Lower body negative pressure (LBNP) reduces central venous pressure (CVP) and cardiac output. The elderly are reported to have a limited capacity to increase cardiac output by increasing heart rate (HR), are especially dependent on end diastolic volume to maintain stroke volume and therefore should be especially vulnerable to LBNP. The present study compared the effects of LBNP in the young and old. Stroke volume was assessed non-invasively as stroke distance (SD) by aortovelography. Two groups of healthy male volunteers were studied: eight young (29.7 ± 2.0 years, mean ± S.E.M.) and nine old (70.1 ± 0.9 years). LBNP was applied progressively at 17.5, 35 and 50 mmHg in 20 min steps, with measurements taken during each steady state. There were similar, significant, falls in CVP in both groups.
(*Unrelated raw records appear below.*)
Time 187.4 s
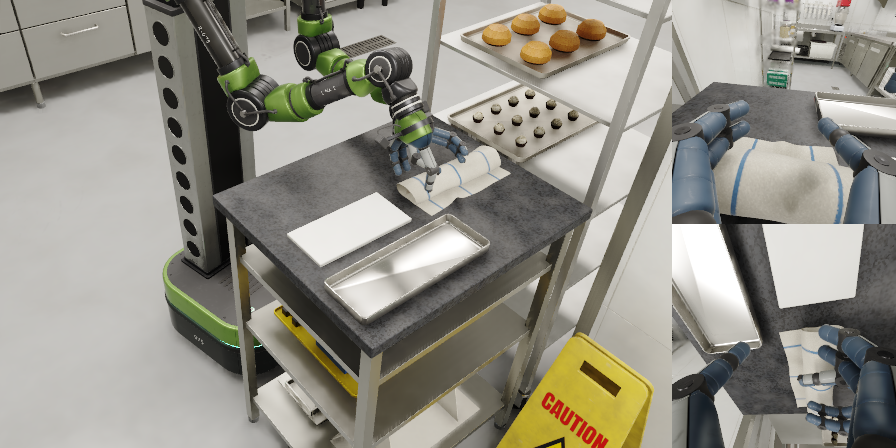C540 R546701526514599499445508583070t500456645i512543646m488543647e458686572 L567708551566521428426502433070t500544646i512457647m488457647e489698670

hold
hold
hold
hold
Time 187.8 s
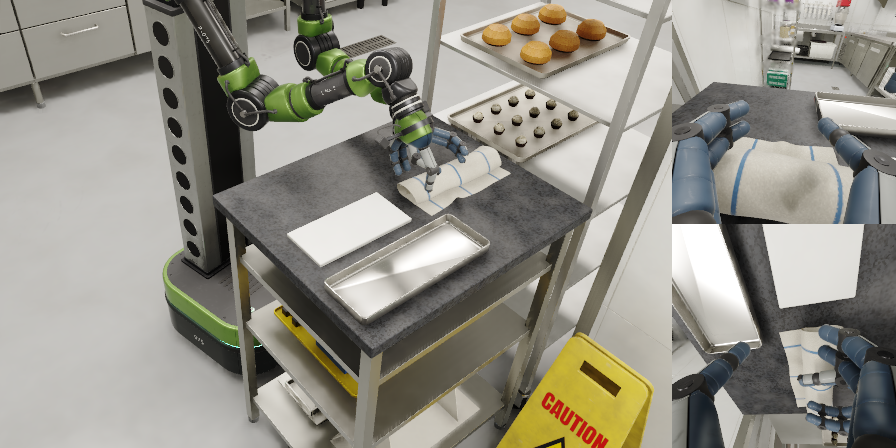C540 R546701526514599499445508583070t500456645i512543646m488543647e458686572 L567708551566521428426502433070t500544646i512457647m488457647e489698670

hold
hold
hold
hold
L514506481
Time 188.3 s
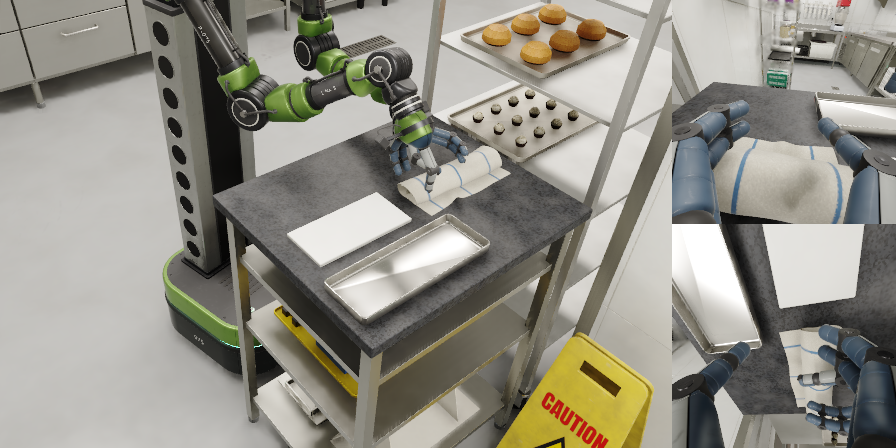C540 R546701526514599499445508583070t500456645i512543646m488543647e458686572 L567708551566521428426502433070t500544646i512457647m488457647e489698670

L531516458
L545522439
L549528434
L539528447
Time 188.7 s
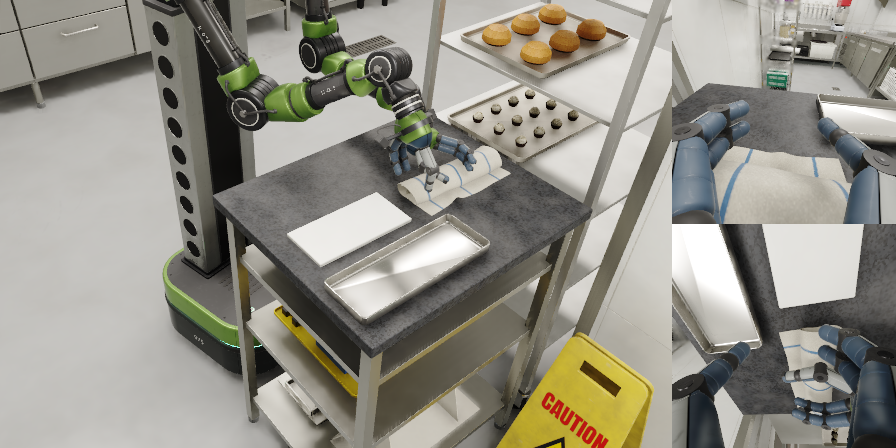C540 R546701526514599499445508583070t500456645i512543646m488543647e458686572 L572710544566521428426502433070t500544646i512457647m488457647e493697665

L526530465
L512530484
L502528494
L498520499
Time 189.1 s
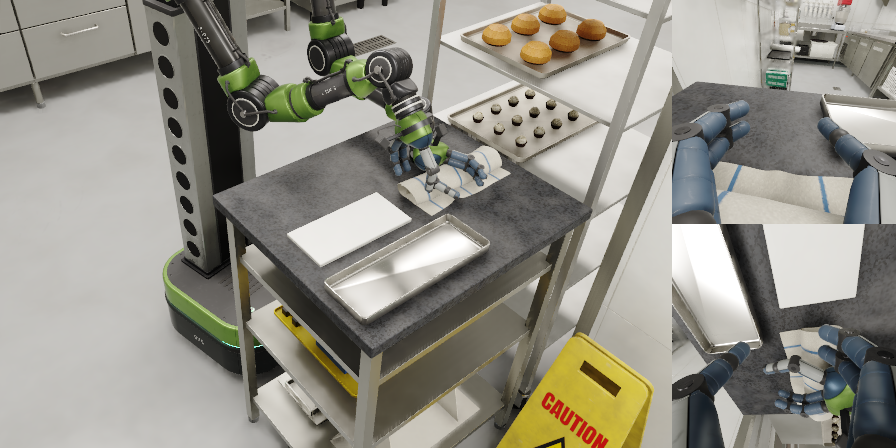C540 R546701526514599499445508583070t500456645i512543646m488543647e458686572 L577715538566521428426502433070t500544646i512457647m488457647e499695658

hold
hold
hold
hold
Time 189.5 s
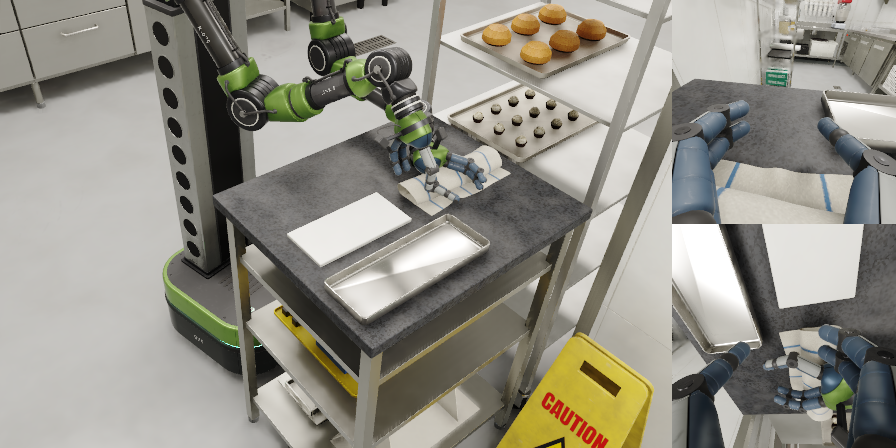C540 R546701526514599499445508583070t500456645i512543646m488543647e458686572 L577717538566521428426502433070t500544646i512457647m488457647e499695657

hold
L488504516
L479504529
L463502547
SD fell significantly in both groups from respective control values of 24.8 ± 1.6 and 16.6 ± 0.9 cm to 12.5 ± 1.3 and 8.9 ± 0.4 cm at a LBNP of 50 mmHg. Although SD in the elderly was significantly lower than in the young, the LBNP-induced changes were not different between groups. Both groups produced similar significant increases in vascular resistance, HR, plasma vasopressin (AVP) and noradrenaline. Mean arterial blood pressure (MBP) and plasma adrenaline did not change significantly. Therefore healthy old men respond to LBNP in a similar manner to the young, although MBP and SD are regulated around different baselines in the two groups. Experimental Physiology (2001) 86.3, 427-435.